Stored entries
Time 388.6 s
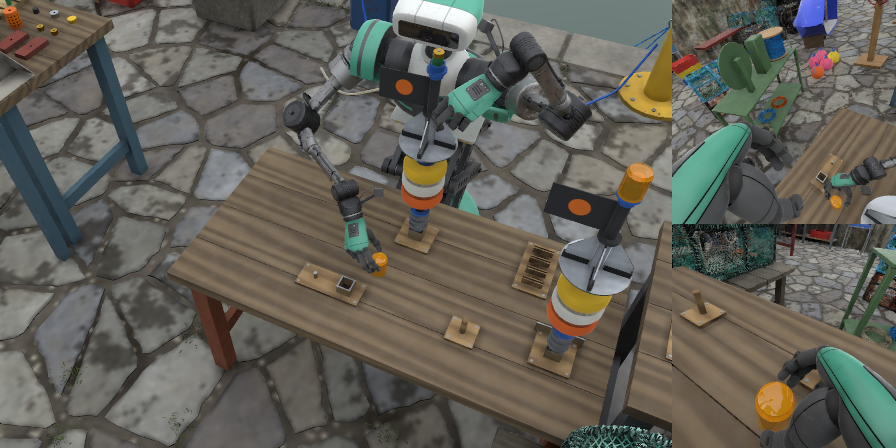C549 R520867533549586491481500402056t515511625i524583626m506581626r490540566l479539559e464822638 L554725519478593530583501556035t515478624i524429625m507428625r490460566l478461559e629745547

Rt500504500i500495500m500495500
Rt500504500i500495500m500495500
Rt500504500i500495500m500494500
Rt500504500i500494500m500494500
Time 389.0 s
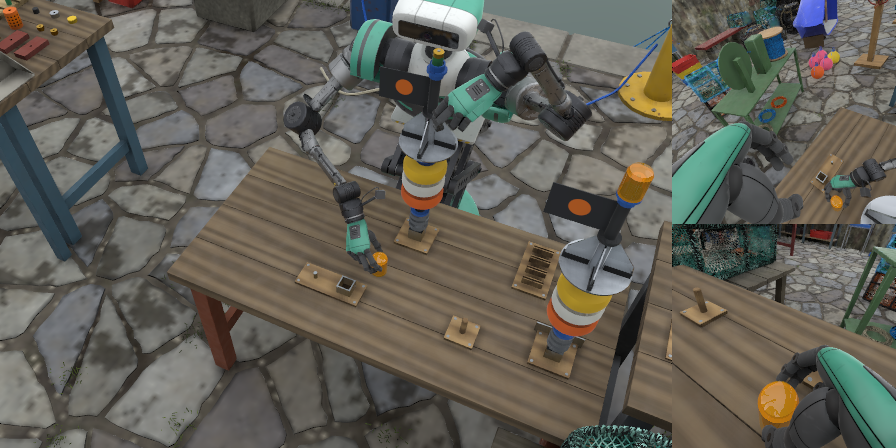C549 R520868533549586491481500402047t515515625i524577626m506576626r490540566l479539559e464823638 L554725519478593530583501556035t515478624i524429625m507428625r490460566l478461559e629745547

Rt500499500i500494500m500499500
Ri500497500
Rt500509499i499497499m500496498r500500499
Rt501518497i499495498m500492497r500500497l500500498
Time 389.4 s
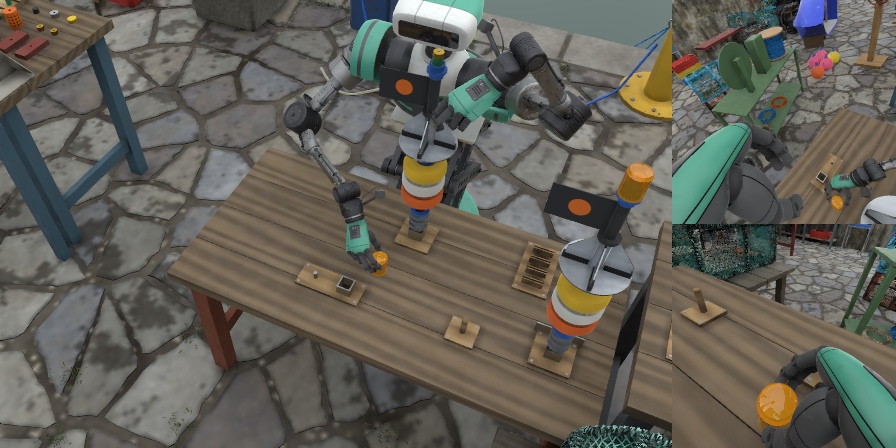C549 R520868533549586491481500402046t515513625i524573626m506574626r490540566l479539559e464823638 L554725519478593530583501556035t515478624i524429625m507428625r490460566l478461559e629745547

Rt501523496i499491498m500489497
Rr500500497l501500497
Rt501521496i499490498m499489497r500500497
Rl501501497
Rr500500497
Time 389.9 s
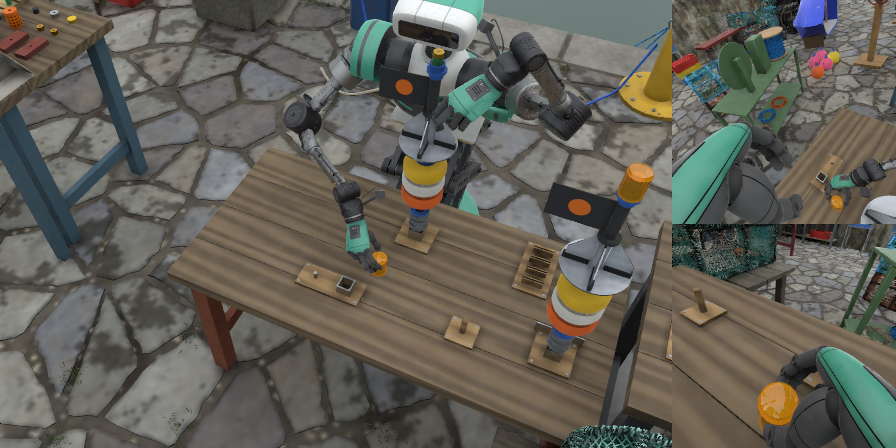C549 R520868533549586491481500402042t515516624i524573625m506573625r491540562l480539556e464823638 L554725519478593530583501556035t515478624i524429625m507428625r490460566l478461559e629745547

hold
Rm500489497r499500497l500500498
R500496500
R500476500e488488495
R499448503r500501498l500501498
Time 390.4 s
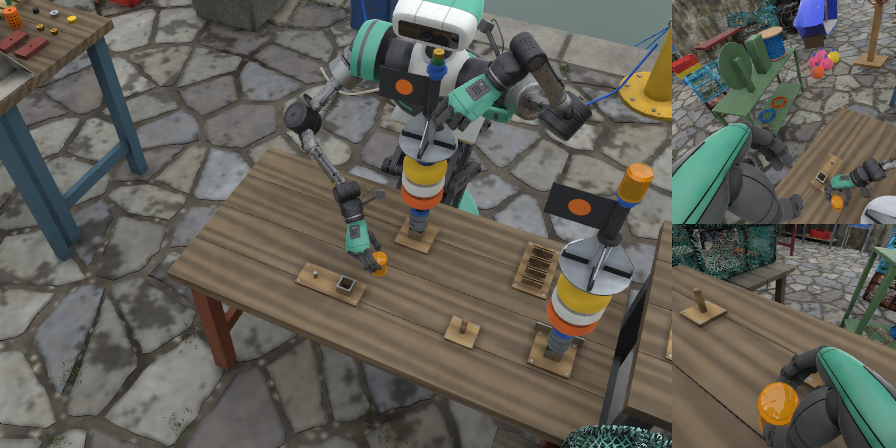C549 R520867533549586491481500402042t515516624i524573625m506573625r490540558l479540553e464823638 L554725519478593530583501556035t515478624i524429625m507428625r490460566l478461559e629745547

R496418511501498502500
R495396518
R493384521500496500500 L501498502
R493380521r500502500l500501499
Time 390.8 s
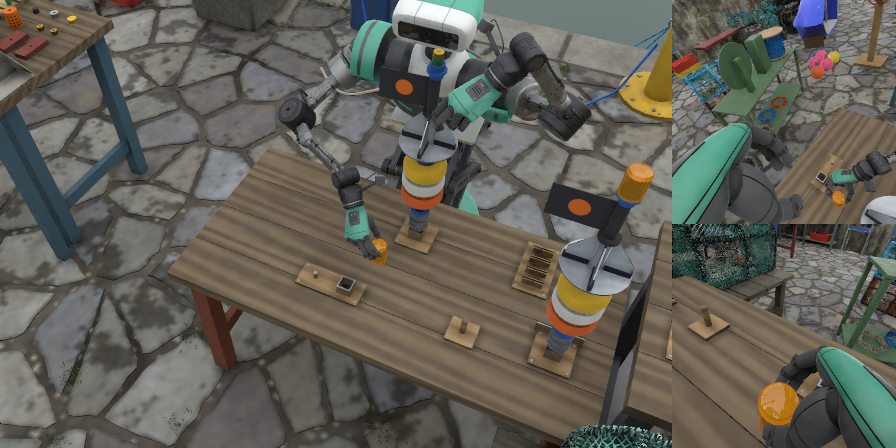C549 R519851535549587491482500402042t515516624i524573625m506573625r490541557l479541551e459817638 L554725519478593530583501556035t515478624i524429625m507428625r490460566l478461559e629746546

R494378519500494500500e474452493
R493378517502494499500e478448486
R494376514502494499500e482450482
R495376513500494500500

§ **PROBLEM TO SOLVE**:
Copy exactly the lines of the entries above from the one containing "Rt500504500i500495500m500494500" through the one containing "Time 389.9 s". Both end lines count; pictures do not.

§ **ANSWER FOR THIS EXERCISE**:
Rt500504500i500495500m500494500
Rt500504500i500494500m500494500
Time 389.0 s
C549 R520868533549586491481500402047t515515625i524577626m506576626r490540566l479539559e464823638 L554725519478593530583501556035t515478624i524429625m507428625r490460566l478461559e629745547

Rt500499500i500494500m500499500
Ri500497500
Rt500509499i499497499m500496498r500500499
Rt501518497i499495498m500492497r500500497l500500498
Time 389.4 s
C549 R520868533549586491481500402046t515513625i524573626m506574626r490540566l479539559e464823638 L554725519478593530583501556035t515478624i524429625m507428625r490460566l478461559e629745547

Rt501523496i499491498m500489497
Rr500500497l501500497
Rt501521496i499490498m499489497r500500497
Rl501501497
Rr500500497
Time 389.9 s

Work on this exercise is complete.